Она не знала, что сказать. Наконец она спросила:
— А ты когда-нибудь видел своего настоящего отца?
Он усмехнулся.
— Ну это уже больше похоже на анекдот. Короче, когда старый шейх заболел, врачи сказали, что необходимо сделать пересадку костного мозга. Ему было так плохо, что он даже не мог отклонить предложение, чтобы и я тоже прошел тест на совместимость. Вот тогда и выяснилось, что я его сын. Он презирал меня только потому, что вскоре после моего рождения нашел у матери письмо того мужчины, с которым она потом сбежала. Он решил, что она уже давно спала с ним и я мог быть результатом этой связи.
— О, Ашраф…
Она инстинктивно потянулась к нему, накрыв ладонью его стиснутые руки.
Их глаза встретились.
— Я хочу, чтобы у Оливера было то, чего у меня не было. Семья. Родители. Любящие его, заботящиеся о нем. Всегда вместе… — Он внезапно замолчал, словно у него перехватило дыхание. — Мне все равно, что думают обо мне люди. Но я не хочу, чтобы наш сын стал предметом сплетен.

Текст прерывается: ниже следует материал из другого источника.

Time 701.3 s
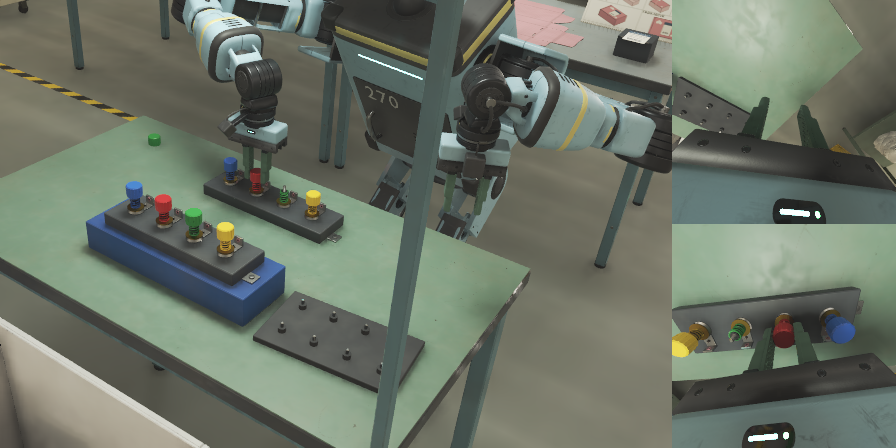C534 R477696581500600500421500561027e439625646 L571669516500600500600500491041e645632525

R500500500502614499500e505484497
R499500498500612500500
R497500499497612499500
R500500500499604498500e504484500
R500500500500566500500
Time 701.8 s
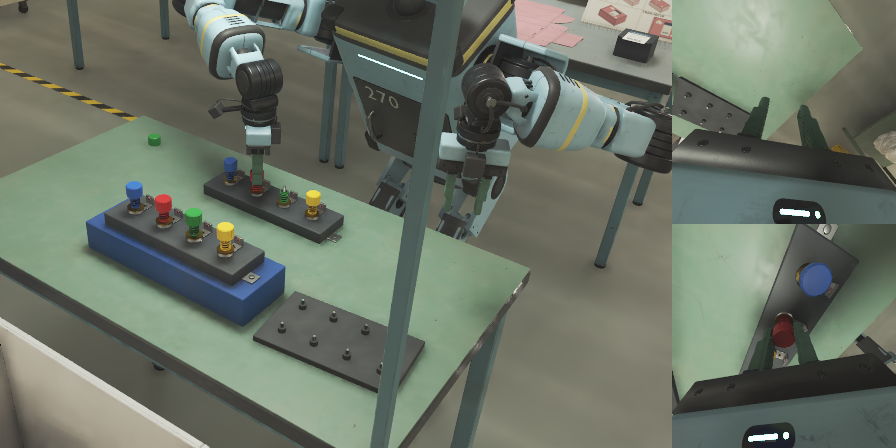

Тори невольно перевела взгляд туда, где спал в своей колыбельке Оливер. Ее сердце сжалось. — Где бы он ни был, в Австралии или в Зе-Альде, он всегда будет привлекать к себе всеобщее внимание. Это неизбежно. Я хочу сделать все возможное, чтобы защитить его от отрицательных моментов такого внимания. Я хочу поддержать его. Чтобы он чувствовал себя в безопасности и гордился тем, кто он есть. И всегда был уверен, что мы вместе и на его стороне.
Голос Ашрафа звучал искренне. Теперь Тори понимала его доводы.
С одной стороны, ей хотелось сказать, что она сделает все для их сына. С другой, в ней говорил инстинкт самосохранения, протестуя против брака, основанного не на любви.
Перед ее глазами стоял брак ее родителей. Если между ними и были когда-то нежные чувства, то быстро угасли. Осталась лишь форма, фикция, видимость счастливой семьи, годной лишь для того, чтобы утолить честолюбие и завоевать голоса.